A less competitive mayoral race should mean more media focus on council candidates, and more of a chance for challengers to overcome incumbents’ big advantage of name recognition, Hay says.

Progress Toronto aims to help candidates in the suburbs as well as downtown, run on issues including more affordable child care and housing, expanded, inexpensive transit options, and increasing city recreation opportunities.

The group’s first target will be open seats, Hay says. “Then we’ll look at wards represented by what we’ll probably be calling “villains” -- somebody not representing the needs of their constituents at all. Some (councillors) represent the most low-income and racialized Torontonians but they vote in ways that only perpetuate and widen the gap people are experiencing.”

In the last election Dyanoosh Youseffi, a Humber College law studies professor, finished third in the Eglinton-Lawrence ward won by Tory-endorsed Christin Carmichael Greb with just 17 per cent of the vote. Youseffi plans Tuesday to launch her campaign for what will now be called Ward 14.

“People want a councillor who is engaged and responsive,” Youseffi says. “Residents of my ward want a vibrant, inclusive city with transit that's integrated and comprehensive, and council making decisions based on long-term impacts.”

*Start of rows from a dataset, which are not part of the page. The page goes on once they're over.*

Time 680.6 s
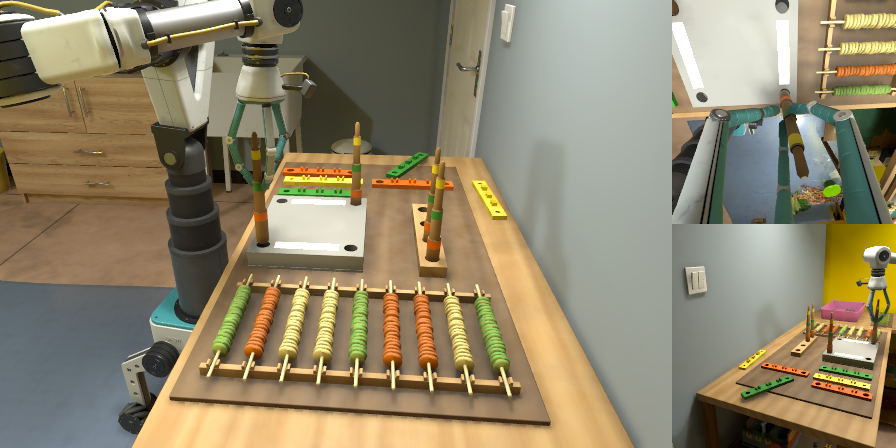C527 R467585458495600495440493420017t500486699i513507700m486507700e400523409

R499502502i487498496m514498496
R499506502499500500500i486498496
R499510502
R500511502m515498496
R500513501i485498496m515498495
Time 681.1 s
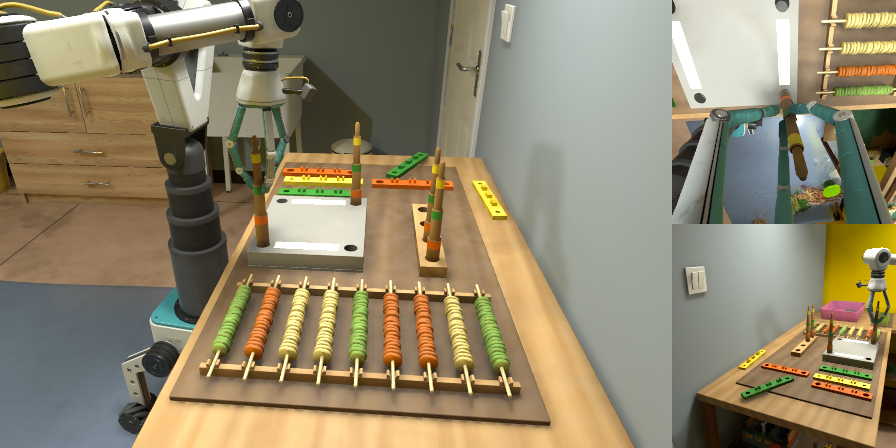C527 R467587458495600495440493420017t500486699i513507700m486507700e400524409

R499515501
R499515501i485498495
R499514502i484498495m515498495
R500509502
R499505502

She is promising a different tack including opposition to the Tory-backed Scarborough subway extension. Still Youseffi, whose Jewish Iranian family arrived in Canada when she was 12, knows she faces an uphill battle and not just against the power of incumbency.

“Studies show when you have a name that sounds different, or is difficult to pronounce, or is alphabetically at the bottom of the ballot, those are challenges,” she says. “But I'm confident we'll overcome that by going to every door and meeting even more people this time.”

Unknowns between now and the late-October vote include how the outcome of the Ontario election will impact civic voters’ views, and whether Tory himself will run a slate of supportive council candidates or like last time, just endorse a handful.

Amanda Galbraith, a volunteer on Tory’s re-election campaign, says no decisions have been made about supporting council candidates.

“This is an important election, there's been a lot of work done for the city on everything from the King St. pilot project to SmartTrack, and those things cross political lines,” says Galbraith, a former Tory communications director.

“It's great to have other voices involved, that's the better for the city. I think the mayor would welcome that and is happy to have a big fulsome discussion about what's right for Toronto.”